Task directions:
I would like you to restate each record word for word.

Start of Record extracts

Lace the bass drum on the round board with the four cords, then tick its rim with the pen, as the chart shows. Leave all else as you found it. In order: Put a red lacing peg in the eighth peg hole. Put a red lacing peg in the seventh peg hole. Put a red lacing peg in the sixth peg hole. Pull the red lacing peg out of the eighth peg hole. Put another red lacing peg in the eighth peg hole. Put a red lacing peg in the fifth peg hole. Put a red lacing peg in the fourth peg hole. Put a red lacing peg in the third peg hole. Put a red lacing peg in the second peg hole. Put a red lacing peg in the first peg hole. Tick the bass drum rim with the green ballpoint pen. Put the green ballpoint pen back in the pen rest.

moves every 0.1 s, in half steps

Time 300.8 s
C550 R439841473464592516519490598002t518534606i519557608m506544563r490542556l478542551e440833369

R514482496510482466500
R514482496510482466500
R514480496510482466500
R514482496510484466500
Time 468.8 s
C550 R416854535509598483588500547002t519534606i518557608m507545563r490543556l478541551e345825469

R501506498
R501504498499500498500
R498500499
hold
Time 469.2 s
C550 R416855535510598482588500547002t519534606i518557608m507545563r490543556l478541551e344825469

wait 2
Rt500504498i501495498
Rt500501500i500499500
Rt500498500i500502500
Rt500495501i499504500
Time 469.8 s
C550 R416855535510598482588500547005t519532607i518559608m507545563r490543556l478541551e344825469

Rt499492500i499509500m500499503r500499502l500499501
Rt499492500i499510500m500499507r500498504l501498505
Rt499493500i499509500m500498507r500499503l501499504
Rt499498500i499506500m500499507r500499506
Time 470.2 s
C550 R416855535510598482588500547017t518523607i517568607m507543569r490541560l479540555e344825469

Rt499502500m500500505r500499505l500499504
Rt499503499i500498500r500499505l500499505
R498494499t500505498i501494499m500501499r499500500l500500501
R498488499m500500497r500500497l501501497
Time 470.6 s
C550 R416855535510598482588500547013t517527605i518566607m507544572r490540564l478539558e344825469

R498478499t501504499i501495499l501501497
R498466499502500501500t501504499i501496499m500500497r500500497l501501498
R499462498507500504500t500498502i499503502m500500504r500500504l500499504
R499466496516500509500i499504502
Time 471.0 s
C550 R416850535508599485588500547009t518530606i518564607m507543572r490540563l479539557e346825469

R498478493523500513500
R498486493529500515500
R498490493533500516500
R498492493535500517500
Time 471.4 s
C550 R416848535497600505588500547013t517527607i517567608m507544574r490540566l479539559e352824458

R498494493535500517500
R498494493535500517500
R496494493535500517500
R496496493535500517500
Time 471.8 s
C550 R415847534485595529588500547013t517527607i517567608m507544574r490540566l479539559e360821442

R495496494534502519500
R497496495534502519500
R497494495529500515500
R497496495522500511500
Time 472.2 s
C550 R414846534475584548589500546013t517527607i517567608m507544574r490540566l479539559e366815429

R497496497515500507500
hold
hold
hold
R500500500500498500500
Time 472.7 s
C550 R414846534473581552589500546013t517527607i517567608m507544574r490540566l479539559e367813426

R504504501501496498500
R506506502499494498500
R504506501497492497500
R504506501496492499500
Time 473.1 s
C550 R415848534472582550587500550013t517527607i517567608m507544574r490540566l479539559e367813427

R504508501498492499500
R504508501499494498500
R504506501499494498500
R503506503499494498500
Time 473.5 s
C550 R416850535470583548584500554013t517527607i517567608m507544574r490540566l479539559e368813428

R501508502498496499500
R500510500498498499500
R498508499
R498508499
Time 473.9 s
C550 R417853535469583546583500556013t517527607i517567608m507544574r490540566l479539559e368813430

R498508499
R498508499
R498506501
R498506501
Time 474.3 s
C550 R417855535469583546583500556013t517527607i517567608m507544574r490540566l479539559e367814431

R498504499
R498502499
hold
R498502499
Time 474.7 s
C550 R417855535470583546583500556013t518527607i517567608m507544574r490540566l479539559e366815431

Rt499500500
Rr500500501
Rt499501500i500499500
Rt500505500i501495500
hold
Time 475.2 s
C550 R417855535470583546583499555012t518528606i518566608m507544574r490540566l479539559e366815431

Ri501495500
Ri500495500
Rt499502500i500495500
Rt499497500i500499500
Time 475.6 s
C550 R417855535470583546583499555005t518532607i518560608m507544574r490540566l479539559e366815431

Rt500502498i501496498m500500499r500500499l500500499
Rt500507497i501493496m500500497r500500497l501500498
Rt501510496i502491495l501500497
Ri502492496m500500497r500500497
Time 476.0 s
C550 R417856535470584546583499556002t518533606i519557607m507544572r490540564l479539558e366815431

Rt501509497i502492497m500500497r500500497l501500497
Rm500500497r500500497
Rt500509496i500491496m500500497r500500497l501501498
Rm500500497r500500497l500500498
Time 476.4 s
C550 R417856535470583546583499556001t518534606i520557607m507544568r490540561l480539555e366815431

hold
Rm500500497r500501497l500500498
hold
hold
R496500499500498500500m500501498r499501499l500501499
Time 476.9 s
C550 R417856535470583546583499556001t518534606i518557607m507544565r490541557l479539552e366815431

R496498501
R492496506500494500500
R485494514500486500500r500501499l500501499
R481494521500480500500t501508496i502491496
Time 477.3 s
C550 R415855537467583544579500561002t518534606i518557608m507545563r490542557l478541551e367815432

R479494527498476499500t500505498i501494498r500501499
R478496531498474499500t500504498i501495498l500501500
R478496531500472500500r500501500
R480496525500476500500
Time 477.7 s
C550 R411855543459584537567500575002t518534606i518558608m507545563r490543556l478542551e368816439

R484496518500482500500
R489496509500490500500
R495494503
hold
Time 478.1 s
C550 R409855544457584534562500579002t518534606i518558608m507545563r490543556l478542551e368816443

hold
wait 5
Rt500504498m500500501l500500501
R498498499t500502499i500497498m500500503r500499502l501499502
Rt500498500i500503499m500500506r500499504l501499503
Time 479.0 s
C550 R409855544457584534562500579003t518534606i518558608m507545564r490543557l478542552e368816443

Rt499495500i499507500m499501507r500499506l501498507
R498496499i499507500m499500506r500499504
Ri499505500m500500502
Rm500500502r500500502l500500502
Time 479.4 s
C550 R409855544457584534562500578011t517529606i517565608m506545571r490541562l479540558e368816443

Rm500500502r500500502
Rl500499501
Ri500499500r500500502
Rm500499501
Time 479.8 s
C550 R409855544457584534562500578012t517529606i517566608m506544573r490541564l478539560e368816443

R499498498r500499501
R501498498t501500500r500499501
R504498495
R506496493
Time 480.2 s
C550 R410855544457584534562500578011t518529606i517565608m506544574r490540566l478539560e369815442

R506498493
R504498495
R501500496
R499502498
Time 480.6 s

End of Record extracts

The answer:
Lace the bass drum on the round board with the four cords, then tick its rim with the pen, as the chart shows. Leave all else as you found it. In order: Put a red lacing peg in the eighth peg hole. Put a red lacing peg in the seventh peg hole. Put a red lacing peg in the sixth peg hole. Pull the red lacing peg out of the eighth peg hole. Put another red lacing peg in the eighth peg hole. Put a red lacing peg in the fifth peg hole. Put a red lacing peg in the fourth peg hole. Put a red lacing peg in the third peg hole. Put a red lacing peg in the second peg hole. Put a red lacing peg in the first peg hole. Tick the bass drum rim with the green ballpoint pen. Put the green ballpoint pen back in the pen rest.

moves every 0.1 s, in half steps

Time 300.8 s
C550 R439841473464592516519490598002t518534606i519557608m506544563r490542556l478542551e440833369

R514482496510482466500
R514482496510482466500
R514480496510482466500
R514482496510484466500
Time 468.8 s
C550 R416854535509598483588500547002t519534606i518557608m507545563r490543556l478541551e345825469

R501506498
R501504498499500498500
R498500499
hold
Time 469.2 s
C550 R416855535510598482588500547002t519534606i518557608m507545563r490543556l478541551e344825469

wait 2
Rt500504498i501495498
Rt500501500i500499500
Rt500498500i500502500
Rt500495501i499504500
Time 469.8 s
C550 R416855535510598482588500547005t519532607i518559608m507545563r490543556l478541551e344825469

Rt499492500i499509500m500499503r500499502l500499501
Rt499492500i499510500m500499507r500498504l501498505
Rt499493500i499509500m500498507r500499503l501499504
Rt499498500i499506500m500499507r500499506
Time 470.2 s
C550 R416855535510598482588500547017t518523607i517568607m507543569r490541560l479540555e344825469

Rt499502500m500500505r500499505l500499504
Rt499503499i500498500r500499505l500499505
R498494499t500505498i501494499m500501499r499500500l500500501
R498488499m500500497r500500497l501501497
Time 470.6 s
C550 R416855535510598482588500547013t517527605i518566607m507544572r490540564l478539558e344825469

R498478499t501504499i501495499l501501497
R498466499502500501500t501504499i501496499m500500497r500500497l501501498
R499462498507500504500t500498502i499503502m500500504r500500504l500499504
R499466496516500509500i499504502
Time 471.0 s
C550 R416850535508599485588500547009t518530606i518564607m507543572r490540563l479539557e346825469

R498478493523500513500
R498486493529500515500
R498490493533500516500
R498492493535500517500
Time 471.4 s
C550 R416848535497600505588500547013t517527607i517567608m507544574r490540566l479539559e352824458

R498494493535500517500
R498494493535500517500
R496494493535500517500
R496496493535500517500
Time 471.8 s
C550 R415847534485595529588500547013t517527607i517567608m507544574r490540566l479539559e360821442

R495496494534502519500
R497496495534502519500
R497494495529500515500
R497496495522500511500
Time 472.2 s
C550 R414846534475584548589500546013t517527607i517567608m507544574r490540566l479539559e366815429

R497496497515500507500
hold
hold
hold
R500500500500498500500
Time 472.7 s
C550 R414846534473581552589500546013t517527607i517567608m507544574r490540566l479539559e367813426

R504504501501496498500
R506506502499494498500
R504506501497492497500
R504506501496492499500
Time 473.1 s
C550 R415848534472582550587500550013t517527607i517567608m507544574r490540566l479539559e367813427

R504508501498492499500
R504508501499494498500
R504506501499494498500
R503506503499494498500
Time 473.5 s
C550 R416850535470583548584500554013t517527607i517567608m507544574r490540566l479539559e368813428

R501508502498496499500
R500510500498498499500
R498508499
R498508499
Time 473.9 s
C550 R417853535469583546583500556013t517527607i517567608m507544574r490540566l479539559e368813430

R498508499
R498508499
R498506501
R498506501
Time 474.3 s
C550 R417855535469583546583500556013t517527607i517567608m507544574r490540566l479539559e367814431

R498504499
R498502499
hold
R498502499
Time 474.7 s
C550 R417855535470583546583500556013t518527607i517567608m507544574r490540566l479539559e366815431

Rt499500500
Rr500500501
Rt499501500i500499500
Rt500505500i501495500
hold
Time 475.2 s
C550 R417855535470583546583499555012t518528606i518566608m507544574r490540566l479539559e366815431

Ri501495500
Ri500495500
Rt499502500i500495500
Rt499497500i500499500
Time 475.6 s
C550 R417855535470583546583499555005t518532607i518560608m507544574r490540566l479539559e366815431

Rt500502498i501496498m500500499r500500499l500500499
Rt500507497i501493496m500500497r500500497l501500498
Rt501510496i502491495l501500497
Ri502492496m500500497r500500497
Time 476.0 s
C550 R417856535470584546583499556002t518533606i519557607m507544572r490540564l479539558e366815431

Rt501509497i502492497m500500497r500500497l501500497
Rm500500497r500500497
Rt500509496i500491496m500500497r500500497l501501498
Rm500500497r500500497l500500498
Time 476.4 s
C550 R417856535470583546583499556001t518534606i520557607m507544568r490540561l480539555e366815431

hold
Rm500500497r500501497l500500498
hold
hold
R496500499500498500500m500501498r499501499l500501499
Time 476.9 s
C550 R417856535470583546583499556001t518534606i518557607m507544565r490541557l479539552e366815431

R496498501
R492496506500494500500
R485494514500486500500r500501499l500501499
R481494521500480500500t501508496i502491496
Time 477.3 s
C550 R415855537467583544579500561002t518534606i518557608m507545563r490542557l478541551e367815432

R479494527498476499500t500505498i501494498r500501499
R478496531498474499500t500504498i501495498l500501500
R478496531500472500500r500501500
R480496525500476500500
Time 477.7 s
C550 R411855543459584537567500575002t518534606i518558608m507545563r490543556l478542551e368816439

R484496518500482500500
R489496509500490500500
R495494503
hold
Time 478.1 s
C550 R409855544457584534562500579002t518534606i518558608m507545563r490543556l478542551e368816443

hold
wait 5
Rt500504498m500500501l500500501
R498498499t500502499i500497498m500500503r500499502l501499502
Rt500498500i500503499m500500506r500499504l501499503
Time 479.0 s
C550 R409855544457584534562500579003t518534606i518558608m507545564r490543557l478542552e368816443

Rt499495500i499507500m499501507r500499506l501498507
R498496499i499507500m499500506r500499504
Ri499505500m500500502
Rm500500502r500500502l500500502
Time 479.4 s
C550 R409855544457584534562500578011t517529606i517565608m506545571r490541562l479540558e368816443

Rm500500502r500500502
Rl500499501
Ri500499500r500500502
Rm500499501
Time 479.8 s
C550 R409855544457584534562500578012t517529606i517566608m506544573r490541564l478539560e368816443

R499498498r500499501
R501498498t501500500r500499501
R504498495
R506496493
Time 480.2 s
C550 R410855544457584534562500578011t518529606i517565608m506544574r490540566l478539560e369815442

R506498493
R504498495
R501500496
R499502498
Time 480.6 s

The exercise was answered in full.